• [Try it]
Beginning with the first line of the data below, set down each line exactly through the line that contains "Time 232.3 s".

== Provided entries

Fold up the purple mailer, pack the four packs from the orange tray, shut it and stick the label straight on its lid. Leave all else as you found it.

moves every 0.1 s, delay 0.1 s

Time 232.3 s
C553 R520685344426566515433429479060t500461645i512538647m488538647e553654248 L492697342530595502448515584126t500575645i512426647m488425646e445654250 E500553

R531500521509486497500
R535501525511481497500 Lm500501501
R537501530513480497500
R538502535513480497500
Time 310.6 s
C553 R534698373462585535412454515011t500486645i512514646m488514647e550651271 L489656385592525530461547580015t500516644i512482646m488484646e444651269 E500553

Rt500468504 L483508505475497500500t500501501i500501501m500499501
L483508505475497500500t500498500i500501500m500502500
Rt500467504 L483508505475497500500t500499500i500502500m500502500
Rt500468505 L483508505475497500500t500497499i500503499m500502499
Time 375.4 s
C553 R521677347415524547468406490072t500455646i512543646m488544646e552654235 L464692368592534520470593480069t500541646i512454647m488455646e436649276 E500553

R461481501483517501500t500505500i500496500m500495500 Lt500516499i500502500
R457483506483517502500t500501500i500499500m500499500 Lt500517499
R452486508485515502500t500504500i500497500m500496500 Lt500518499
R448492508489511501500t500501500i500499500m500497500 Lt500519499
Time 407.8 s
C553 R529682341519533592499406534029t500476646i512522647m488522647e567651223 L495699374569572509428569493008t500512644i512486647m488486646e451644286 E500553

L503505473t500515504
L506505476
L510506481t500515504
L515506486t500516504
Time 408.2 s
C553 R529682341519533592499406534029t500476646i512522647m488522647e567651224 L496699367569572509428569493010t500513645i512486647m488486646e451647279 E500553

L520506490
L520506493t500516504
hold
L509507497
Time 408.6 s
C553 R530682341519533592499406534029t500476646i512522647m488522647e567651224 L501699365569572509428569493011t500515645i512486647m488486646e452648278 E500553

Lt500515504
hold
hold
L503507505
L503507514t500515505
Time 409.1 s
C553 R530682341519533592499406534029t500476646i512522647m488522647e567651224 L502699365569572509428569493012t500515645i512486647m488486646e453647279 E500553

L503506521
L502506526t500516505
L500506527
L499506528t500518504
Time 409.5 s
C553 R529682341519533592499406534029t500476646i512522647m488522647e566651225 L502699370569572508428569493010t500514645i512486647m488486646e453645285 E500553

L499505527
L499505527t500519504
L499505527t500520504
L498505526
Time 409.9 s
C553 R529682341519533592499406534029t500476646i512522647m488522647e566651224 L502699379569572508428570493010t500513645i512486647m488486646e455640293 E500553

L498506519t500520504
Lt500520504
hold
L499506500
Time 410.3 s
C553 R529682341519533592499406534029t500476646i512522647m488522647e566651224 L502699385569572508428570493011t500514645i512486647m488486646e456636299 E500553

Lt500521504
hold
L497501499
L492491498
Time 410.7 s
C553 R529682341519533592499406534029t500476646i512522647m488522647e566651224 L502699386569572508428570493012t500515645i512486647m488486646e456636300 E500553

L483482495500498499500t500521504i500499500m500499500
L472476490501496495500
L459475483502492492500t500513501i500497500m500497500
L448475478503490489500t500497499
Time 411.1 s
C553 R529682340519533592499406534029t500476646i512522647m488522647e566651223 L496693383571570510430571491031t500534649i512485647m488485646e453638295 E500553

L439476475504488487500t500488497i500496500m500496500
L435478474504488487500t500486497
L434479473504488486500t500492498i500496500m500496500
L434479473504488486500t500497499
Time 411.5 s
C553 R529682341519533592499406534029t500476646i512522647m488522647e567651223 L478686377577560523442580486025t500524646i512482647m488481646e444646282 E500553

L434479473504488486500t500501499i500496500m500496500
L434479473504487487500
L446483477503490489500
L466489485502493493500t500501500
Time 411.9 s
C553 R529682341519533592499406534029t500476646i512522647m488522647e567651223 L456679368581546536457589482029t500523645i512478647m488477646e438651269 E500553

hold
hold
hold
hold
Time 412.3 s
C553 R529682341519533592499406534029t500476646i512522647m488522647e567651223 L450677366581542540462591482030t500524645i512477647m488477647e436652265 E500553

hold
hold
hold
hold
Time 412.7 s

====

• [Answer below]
Fold up the purple mailer, pack the four packs from the orange tray, shut it and stick the label straight on its lid. Leave all else as you found it.

moves every 0.1 s, delay 0.1 s

Time 232.3 s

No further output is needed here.